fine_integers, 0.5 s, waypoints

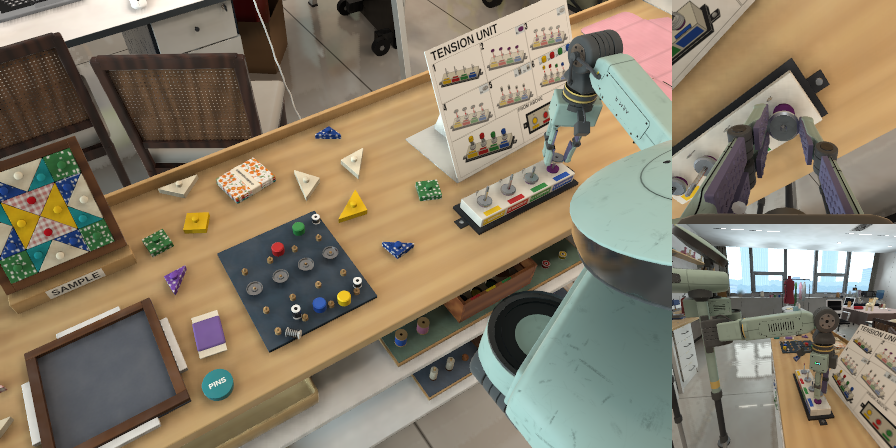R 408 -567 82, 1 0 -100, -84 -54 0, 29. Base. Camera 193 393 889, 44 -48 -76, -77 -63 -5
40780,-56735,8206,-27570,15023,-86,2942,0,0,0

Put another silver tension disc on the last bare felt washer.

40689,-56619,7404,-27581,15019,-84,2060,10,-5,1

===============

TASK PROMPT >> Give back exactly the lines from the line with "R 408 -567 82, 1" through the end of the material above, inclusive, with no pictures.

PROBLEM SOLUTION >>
R 408 -567 82, 1 0 -100, -84 -54 0, 29. Base. Camera 193 393 889, 44 -48 -76, -77 -63 -5
40780,-56735,8206,-27570,15023,-86,2942,0,0,0

Put another silver tension disc on the last bare felt washer.

40689,-56619,7404,-27581,15019,-84,2060,10,-5,1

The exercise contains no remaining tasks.